Perhaps it isn't quite accurate to say I was a teenage monster hunter, I was actually twenty-two years old, but all things considered, my goofy nature then being at its zenith, I was still close enough to the teenage years to credit myself with such a title. Besides, if you knew me in those days, I’d hardly need to argue the point.
The year was 1986. Somehow, I had talked the head children’s librarian at the respected Carnegie Library of Pittsburgh into letting me conduct a storytelling workshop before an audience of a few dozen kids and their parents, a slideshow dramatization of the imaginary escapades of professional monster hunter and portrait artist, Artemus B. Googam, a name inspired by Jack Kirby’s classic monster comics of the 50s and 60s.
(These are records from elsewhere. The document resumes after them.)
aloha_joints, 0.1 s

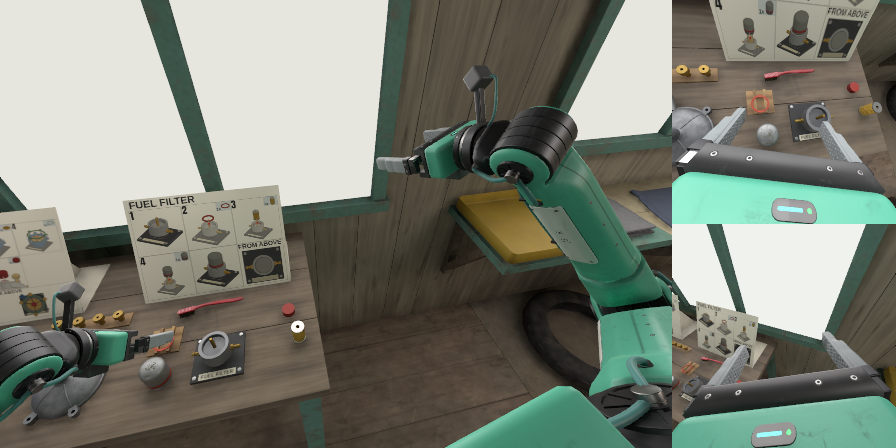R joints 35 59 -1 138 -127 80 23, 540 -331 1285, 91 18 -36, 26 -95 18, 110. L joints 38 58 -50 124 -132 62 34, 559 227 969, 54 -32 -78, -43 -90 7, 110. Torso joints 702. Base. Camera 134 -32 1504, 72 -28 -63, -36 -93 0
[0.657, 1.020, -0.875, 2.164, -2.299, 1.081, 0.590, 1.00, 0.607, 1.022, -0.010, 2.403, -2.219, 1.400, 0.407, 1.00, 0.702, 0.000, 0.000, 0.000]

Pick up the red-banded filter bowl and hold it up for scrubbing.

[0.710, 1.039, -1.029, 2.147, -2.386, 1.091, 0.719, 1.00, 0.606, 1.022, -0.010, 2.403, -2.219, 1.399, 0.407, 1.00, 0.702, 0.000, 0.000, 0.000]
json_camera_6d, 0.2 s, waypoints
As a monster portrait artist, I’d first track down the mightily eccentric beasts and talk them into sitting for a sketch, the proof of which I would present to my audience, explaining how I caught up to my various subjects, showing photographs of me in the field, taken by my brother’s then-girlfriend, a student photography major. I thought it was a perfect set-up to inspire kids into creating their own monsters, going on to draw and write about their own, filling the public schools of the Greater Pittsburgh area with dozens of budding Jack and Jackie Kirbys. Little did I know the kids would be the ones eating me for lunch, not the colored pencil creatures I‘d drawn for them.
This being the era of Miami Vice and Crocodile Dundee, I modeled Artemus B. Googam on some unwise approximation of the two, no doubt with a dash of mid-period Duran Duran tossed into the mix. Attempting an Australian accent, I was quickly berated by the outspoken youth of the steel city, telling me how “phoney” I sounded.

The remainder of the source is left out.